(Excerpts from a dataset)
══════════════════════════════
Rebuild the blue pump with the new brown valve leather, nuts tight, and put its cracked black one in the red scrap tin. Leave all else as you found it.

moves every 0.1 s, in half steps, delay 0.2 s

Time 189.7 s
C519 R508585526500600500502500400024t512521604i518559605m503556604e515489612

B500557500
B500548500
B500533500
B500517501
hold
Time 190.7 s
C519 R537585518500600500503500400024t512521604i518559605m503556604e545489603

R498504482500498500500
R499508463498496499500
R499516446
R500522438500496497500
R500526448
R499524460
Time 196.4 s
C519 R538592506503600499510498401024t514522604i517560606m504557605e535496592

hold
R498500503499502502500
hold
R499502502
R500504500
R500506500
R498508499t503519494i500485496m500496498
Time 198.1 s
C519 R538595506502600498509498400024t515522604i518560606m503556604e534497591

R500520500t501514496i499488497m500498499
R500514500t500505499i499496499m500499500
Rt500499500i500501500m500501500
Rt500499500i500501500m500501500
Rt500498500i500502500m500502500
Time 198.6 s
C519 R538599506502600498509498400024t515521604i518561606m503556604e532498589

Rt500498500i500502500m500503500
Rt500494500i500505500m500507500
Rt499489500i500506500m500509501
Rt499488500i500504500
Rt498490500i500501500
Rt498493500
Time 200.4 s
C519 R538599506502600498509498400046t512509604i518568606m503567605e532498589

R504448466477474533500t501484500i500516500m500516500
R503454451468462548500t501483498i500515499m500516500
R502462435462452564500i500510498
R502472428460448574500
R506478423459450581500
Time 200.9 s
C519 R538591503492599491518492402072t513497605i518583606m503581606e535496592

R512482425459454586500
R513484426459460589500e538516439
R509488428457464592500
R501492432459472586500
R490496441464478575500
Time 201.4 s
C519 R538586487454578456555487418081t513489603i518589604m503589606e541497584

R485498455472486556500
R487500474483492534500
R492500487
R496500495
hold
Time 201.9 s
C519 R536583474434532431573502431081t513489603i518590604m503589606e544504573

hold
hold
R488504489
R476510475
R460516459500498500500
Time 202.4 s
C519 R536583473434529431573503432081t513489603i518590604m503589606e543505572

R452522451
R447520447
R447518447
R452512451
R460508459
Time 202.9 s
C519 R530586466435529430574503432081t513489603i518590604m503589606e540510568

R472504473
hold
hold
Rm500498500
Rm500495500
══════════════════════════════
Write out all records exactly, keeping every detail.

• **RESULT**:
Rebuild the blue pump with the new brown valve leather, nuts tight, and put its cracked black one in the red scrap tin. Leave all else as you found it.

moves every 0.1 s, in half steps, delay 0.2 s

Time 189.7 s
C519 R508585526500600500502500400024t512521604i518559605m503556604e515489612

B500557500
B500548500
B500533500
B500517501
hold
Time 190.7 s
C519 R537585518500600500503500400024t512521604i518559605m503556604e545489603

R498504482500498500500
R499508463498496499500
R499516446
R500522438500496497500
R500526448
R499524460
Time 196.4 s
C519 R538592506503600499510498401024t514522604i517560606m504557605e535496592

hold
R498500503499502502500
hold
R499502502
R500504500
R500506500
R498508499t503519494i500485496m500496498
Time 198.1 s
C519 R538595506502600498509498400024t515522604i518560606m503556604e534497591

R500520500t501514496i499488497m500498499
R500514500t500505499i499496499m500499500
Rt500499500i500501500m500501500
Rt500499500i500501500m500501500
Rt500498500i500502500m500502500
Time 198.6 s
C519 R538599506502600498509498400024t515521604i518561606m503556604e532498589

Rt500498500i500502500m500503500
Rt500494500i500505500m500507500
Rt499489500i500506500m500509501
Rt499488500i500504500
Rt498490500i500501500
Rt498493500
Time 200.4 s
C519 R538599506502600498509498400046t512509604i518568606m503567605e532498589

R504448466477474533500t501484500i500516500m500516500
R503454451468462548500t501483498i500515499m500516500
R502462435462452564500i500510498
R502472428460448574500
R506478423459450581500
Time 200.9 s
C519 R538591503492599491518492402072t513497605i518583606m503581606e535496592

R512482425459454586500
R513484426459460589500e538516439
R509488428457464592500
R501492432459472586500
R490496441464478575500
Time 201.4 s
C519 R538586487454578456555487418081t513489603i518589604m503589606e541497584

R485498455472486556500
R487500474483492534500
R492500487
R496500495
hold
Time 201.9 s
C519 R536583474434532431573502431081t513489603i518590604m503589606e544504573

hold
hold
R488504489
R476510475
R460516459500498500500
Time 202.4 s
C519 R536583473434529431573503432081t513489603i518590604m503589606e543505572

R452522451
R447520447
R447518447
R452512451
R460508459
Time 202.9 s
C519 R530586466435529430574503432081t513489603i518590604m503589606e540510568

R472504473
hold
hold
Rm500498500
Rm500495500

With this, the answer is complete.